On his deathbed, during his last half-day, the aged and ailing Artemio Cruz remembers that he was not always that sad sack of bones and bodily ferments; he was once young, daring, and vigorous. And he had ideals, dreams, and faith. To defend all that, he even fought in a revolution. But rapacity, greed, and corruption extinguished his fire and annihilated his hope. Perhaps that is why he lost the only woman who truly loved him. A reflection on the Mexico that emerged from the Mexican Revolution, but also on such universal and permanent issues as loneliness, power, or lack of love.

Aura

Carlos Fuentes - Aura
Carlos Fuentes - Aura

An evil garden surrounds a large house in which time jumps, abruptly, from the ordered linearity of the clocks to the ferocity of bewilderment. Inhabiting this enclave are elements such as the labyrinth, the double, and the spectral line between life and death that, when blurred, brings out the ominous and generates an aura populated by ambiguous shadows and dank silences. Alejandra Acosta's collages intensify the contrasts, highlight the decadence of Victorian splendor, and give tangible form to that mirage in the form of an oasis that takes us into its shifting sands.

El naranjo (The Orange Tree)

Carlos Fuentes - El naranjo
Carlos Fuentes - El naranjo

In this book, Carlos Fuentes plays with various myths -the conquered conquistador, the timelessness of history- and runs through the typical obsessions of his literature. El árbol del naranjo ("The Orange Tree") is not only the guiding thread of the five short stories or novels that make up this volume, but also a synthesis of Fuentes' work and, at the same time, the book that closes the narrative cycle that he has called "La edad del tiempo" ("The Age of Time").

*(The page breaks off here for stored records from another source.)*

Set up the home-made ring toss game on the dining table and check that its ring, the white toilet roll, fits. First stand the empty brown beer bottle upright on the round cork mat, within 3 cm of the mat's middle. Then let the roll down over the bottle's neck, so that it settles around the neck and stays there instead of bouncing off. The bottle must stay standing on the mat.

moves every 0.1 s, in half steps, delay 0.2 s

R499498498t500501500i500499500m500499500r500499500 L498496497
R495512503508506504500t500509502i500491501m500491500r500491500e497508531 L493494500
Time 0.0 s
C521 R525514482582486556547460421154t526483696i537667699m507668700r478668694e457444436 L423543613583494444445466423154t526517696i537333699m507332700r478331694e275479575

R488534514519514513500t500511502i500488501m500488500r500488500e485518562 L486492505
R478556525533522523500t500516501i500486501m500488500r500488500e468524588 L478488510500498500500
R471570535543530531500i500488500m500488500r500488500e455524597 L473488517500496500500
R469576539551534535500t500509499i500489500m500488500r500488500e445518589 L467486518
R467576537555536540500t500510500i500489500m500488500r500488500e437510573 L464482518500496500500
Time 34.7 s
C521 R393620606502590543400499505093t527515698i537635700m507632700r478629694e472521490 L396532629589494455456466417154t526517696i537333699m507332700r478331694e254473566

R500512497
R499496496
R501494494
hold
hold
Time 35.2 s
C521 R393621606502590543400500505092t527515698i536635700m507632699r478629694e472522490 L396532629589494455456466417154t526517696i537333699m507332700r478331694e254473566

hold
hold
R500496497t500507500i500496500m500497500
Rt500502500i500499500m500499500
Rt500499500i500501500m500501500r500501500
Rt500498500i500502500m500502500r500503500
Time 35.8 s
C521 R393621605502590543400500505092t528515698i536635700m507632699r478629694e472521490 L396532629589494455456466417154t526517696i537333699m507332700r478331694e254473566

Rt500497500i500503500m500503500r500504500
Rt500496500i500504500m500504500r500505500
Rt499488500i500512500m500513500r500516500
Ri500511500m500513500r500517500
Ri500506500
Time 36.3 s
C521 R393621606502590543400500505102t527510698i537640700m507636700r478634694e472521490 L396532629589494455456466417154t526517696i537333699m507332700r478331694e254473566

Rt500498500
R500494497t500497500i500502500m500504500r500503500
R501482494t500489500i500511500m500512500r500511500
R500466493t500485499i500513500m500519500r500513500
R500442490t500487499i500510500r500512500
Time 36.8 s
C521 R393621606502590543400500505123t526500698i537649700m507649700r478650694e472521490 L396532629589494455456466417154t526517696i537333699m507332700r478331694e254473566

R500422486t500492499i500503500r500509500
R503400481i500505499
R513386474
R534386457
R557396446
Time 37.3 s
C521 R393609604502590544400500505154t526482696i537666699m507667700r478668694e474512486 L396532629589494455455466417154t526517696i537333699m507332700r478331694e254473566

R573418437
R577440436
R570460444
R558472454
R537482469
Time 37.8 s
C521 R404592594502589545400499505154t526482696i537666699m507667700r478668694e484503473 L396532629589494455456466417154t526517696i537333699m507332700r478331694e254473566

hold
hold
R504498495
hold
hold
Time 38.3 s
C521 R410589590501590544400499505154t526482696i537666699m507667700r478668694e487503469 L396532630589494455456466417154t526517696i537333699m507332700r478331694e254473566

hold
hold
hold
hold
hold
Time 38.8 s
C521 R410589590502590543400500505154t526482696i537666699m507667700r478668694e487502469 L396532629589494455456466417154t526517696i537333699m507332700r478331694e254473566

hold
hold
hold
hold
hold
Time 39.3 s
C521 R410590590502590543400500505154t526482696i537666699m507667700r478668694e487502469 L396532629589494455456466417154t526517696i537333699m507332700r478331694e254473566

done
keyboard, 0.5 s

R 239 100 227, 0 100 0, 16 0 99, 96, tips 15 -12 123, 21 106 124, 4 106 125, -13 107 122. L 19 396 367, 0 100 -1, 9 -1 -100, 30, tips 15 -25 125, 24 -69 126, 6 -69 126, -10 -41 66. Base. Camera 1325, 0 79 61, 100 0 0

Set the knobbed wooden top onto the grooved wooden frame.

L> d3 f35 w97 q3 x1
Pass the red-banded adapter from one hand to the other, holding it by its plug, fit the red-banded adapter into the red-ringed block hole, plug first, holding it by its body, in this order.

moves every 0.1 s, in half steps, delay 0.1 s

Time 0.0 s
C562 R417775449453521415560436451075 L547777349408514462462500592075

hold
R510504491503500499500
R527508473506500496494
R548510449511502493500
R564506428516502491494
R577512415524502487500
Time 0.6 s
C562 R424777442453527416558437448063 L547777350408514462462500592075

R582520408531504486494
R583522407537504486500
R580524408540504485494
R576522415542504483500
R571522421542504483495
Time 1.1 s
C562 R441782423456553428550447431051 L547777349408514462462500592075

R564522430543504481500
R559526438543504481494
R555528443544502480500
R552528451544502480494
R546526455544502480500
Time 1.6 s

Fuentes himself said of his book: "El naranjo brings together my most immediate sensual pleasures - I look, I touch, I peel, I bite, I drink - but also the most ancient sensation: my mother, the wet nurses, the tits, the sphere, the world, the egg...".

La gran novela latinoamericana (The great Latin American novel)

Carlos Fuentes - La gran novela latinoamericana
Carlos Fuentes - La gran novela latinoamericana

This essay proposes a journey through the evolution of the novel in Latin America, from the discovery of the continent to the present day. Those who undertake this route will find in it the great figures of the Latin American novel and its constant themes: wild nature, social conflicts, the dictator and barbarism, the epic of disenchantment, the magical world of myth and language, but above all its vocation to cannibalize and carnivalesque history, turning pain into celebration, creating literary and artistic forms that intrude on each other, as are those of Borges, Neruda, and Cortázar, without respect for rules or genres. Literature of borrowed, permuted, mimic, clownish texts. Blank texts, astonished between the challenge of the space of a page, language that speaks of language, from Sor Juana and Sandoval y Zapata to José Gorostiza and José Lezama Lima.